大手精密機器メーカー オリンパスでの内部通報をめぐる再訴訟で和解が成立した、とのニュースが、広く報道されました。(
朝日新聞デジタル・2月18日、
産経ニュース・2月18日、
東京新聞/中日新聞・2月18日など)
オリンパスの社内に不正があると内部の窓口に通報したため不当に異動させられたとオリンパスを訴えて勝訴した男性従業員が、その後も不当な扱いを受け続けたとして再びオリンパスを訴えた裁判で、オリンパス側が今後、不当な扱いをしないと約束することや解決金を支払うことなどを条件に和解が成立した、とのことです。

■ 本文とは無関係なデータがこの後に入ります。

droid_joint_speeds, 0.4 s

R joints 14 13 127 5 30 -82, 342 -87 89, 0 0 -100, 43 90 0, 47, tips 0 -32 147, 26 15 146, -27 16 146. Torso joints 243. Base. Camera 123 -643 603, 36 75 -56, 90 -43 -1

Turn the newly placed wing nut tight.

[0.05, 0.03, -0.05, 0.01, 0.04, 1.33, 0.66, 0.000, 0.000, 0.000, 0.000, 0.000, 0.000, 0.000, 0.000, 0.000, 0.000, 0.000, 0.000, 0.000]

不正を告発した企業の従業員や公務員らを保護するための「
公益通報者保護法」が成立したのが2004年、施行したのが2006年、ちょうど10年になります。
同法は、公益通報(内部告発)を理由とした解雇を無効とするなど(同法3条柱書)、公益通報者(内部告発者)に対する不利益取扱いを禁じています(同法5条)。
ただ、同法は、内部告発者の保護としては十分には機能していないのが現実です。今回の事件に限らず、内部告発者が会社から不利益を受けて被害者となってしまうケースが後を絶ちません。
その一番の要因は、今回の事件の男性従業員も記者会見で指摘していたようですが、現行法には内部告発者に不利益な扱いをした企業を罰する仕組みがないため、形骸化しているからです。
以前にも書きましたが(
『内部告発者が広く保護される仕組みづくりを』2015.1.23.)、内部告発者が安心して告発でき、広く保護され、被害者とならない仕組みづくりを進めるべきです。